Thursday, November 11, 2010

Who were the cartographers who mapped the transcontinental railroad?

From: GEAROID.HARRINGTON.2009@nuim.ie

I am a 3rd year student at National University of Ireland, Maynooth. I am doing a project on transcontinental railroads and have found this site very useful. I was wondering do you have any information regarding the cartograhy or who actually made the maps that display the new rail lines of the CPRR? Who mapped the land? Are there names on the maps which are on your site? I have to provide this sort of information when describing the history of the transcontinental railways. I hope I am clear.

—Gearoid Harrington

4 Comments:

Blogger CPRR Discussion Group said...

The publisher of each map on our website is provided if known.

If you are asking about the actual cartographer who did the surveying and drew the map, that information is provided if known, but typically a publisher like Colton or Mitchell took credit for the map without disclosing who did the work.

Also see the Pacific Railroad Surveys.

Perhaps you might want to consult a reference on 19th century cartography for further information. See, for example, Wheat, Carl I. Mapping the Trans-Mississippi West 1540-1861. Vol. IV. From the Pacific Railroad Surveys to the Onset of the Civil War. San Francisco, Institute of Historical Cartography, 1960.

11/11/2010 1:22 PM  
Blogger CPRR Discussion Group said...

Also see, RAILROAD MAPS of the United States: A Selective Annotated Bibliography of Original 19th-century Maps in the Geography and Map Division of the Library of Congress compiled by ANDREW M. MODELSKI, LIBRARY OF CONGRESS WASHINGTON, 1975.

11/11/2010 2:14 PM  
Blogger CPRR Discussion Group said...

From: "Kevin Bunker" mikadobear45@yahoo.com

I can only speak to the earlier survey maps created for the Central Pacific Rail Road by its first chief engineer, Theodore Judah. Hand-drawn originals – ink on starched linen (rolled, large format) – are in the collections of the California Secretary of State/California State Archives at Sacramento.

In past years when I worked as a collections assistant at CSA I had to regularly maintain the railroad maps collections and still marvel at the complexity and quality of T.D. Judah's survey maps. The largest measures over 16 feet in length and shows the proposed crossing of Donner Pass in the Sierra Nevada. The route shown on this map is close to (but not exactly the same as) the final track roadbed. It is multi-colored and quite extraordinary.

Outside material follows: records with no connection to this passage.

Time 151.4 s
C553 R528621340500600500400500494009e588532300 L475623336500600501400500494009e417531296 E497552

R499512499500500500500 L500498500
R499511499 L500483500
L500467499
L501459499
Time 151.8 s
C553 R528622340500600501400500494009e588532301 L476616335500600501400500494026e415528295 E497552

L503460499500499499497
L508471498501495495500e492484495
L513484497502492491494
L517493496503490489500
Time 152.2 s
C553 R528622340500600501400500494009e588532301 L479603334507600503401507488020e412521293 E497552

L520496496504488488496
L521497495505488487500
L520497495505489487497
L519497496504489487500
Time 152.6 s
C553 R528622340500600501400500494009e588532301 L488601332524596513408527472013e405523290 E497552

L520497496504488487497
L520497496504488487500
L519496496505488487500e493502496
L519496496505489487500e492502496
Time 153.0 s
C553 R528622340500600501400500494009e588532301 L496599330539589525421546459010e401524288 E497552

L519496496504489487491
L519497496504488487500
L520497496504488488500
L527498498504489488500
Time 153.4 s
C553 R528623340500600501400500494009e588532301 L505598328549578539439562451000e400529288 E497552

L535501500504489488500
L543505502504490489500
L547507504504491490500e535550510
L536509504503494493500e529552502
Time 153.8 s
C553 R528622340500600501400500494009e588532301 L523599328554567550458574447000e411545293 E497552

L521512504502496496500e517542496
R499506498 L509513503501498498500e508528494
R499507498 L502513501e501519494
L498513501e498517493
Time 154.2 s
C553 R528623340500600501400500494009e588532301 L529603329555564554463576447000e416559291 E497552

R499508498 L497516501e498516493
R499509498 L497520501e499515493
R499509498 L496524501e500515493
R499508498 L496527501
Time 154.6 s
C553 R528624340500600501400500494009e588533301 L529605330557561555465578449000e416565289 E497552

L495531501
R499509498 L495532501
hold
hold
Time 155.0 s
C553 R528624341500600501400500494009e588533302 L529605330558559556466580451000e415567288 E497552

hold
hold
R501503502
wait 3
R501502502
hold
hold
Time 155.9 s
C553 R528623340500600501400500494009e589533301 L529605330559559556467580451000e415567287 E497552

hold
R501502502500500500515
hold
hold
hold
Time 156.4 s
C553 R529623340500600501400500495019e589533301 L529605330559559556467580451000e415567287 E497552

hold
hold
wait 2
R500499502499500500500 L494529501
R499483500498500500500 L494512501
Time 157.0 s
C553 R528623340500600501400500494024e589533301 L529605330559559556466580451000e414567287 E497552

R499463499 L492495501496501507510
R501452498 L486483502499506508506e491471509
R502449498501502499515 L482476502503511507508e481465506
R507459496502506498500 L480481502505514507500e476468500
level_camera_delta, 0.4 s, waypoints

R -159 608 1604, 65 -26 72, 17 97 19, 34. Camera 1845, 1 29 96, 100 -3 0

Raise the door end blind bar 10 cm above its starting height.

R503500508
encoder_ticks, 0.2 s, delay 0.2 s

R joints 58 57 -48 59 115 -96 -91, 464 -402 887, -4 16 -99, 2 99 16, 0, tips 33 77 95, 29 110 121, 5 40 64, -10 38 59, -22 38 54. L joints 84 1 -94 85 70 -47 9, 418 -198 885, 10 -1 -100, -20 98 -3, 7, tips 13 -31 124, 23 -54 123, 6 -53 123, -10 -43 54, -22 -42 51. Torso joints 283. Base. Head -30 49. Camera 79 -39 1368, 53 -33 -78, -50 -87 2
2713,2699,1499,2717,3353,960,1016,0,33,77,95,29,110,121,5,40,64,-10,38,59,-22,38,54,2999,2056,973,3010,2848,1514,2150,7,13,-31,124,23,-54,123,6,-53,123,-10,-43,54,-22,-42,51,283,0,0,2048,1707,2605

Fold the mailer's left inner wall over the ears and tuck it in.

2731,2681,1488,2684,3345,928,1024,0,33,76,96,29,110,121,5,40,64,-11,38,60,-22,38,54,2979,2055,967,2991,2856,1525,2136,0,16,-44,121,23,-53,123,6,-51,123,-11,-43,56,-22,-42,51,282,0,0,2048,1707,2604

After Judah died from malaria [sic] while en route to lobby Congress in Washington, D.C., the Central Pacific brought in other civil engineers, chiefly Samuel S. Montague and Lewis M. Clement. These men followed very similar surveying and map-making processes as the CPRR quickly moved to lay rail east from Sacramento and into Nevada and Utah Territory. Draft maps were drawn on paper and vellum; final copies for field use, permanent record and promotion of the railroad provided to Congress and the U.S. President were drawn in ink on starched linen.

When the Central Pacific (and Southern Pacific) began a major line overhaul and improvement in the 1880s to widen or realign some of the older track infrastructure, new ink-on-linen maps were created in sections covering each district and were divided state by state. These have been preserved as gifts from Southern Pacific Transportation Company to individual states. California's CP and SP revision maps are at California State Railroad Museum Library in Sacramento; the CP and SP maps for Nevada are at Nevada Historical Society, University of Nevada in Reno and the maps for Oregon are at Oregon Historical Society Library in Portland, OR. The maps for Arizona, New Mexico, Utah and Texas are housed in similar organizations' archives or libraries.

—Kevin V. Bunker

11/12/2010 10:40 AM  
Anonymous Anonymous said...

CPRR Chief Engineer Theodore Judah who became ill on board ship from Panama to New York City probably died of typhoid fever, not yellow fever, and not malaria.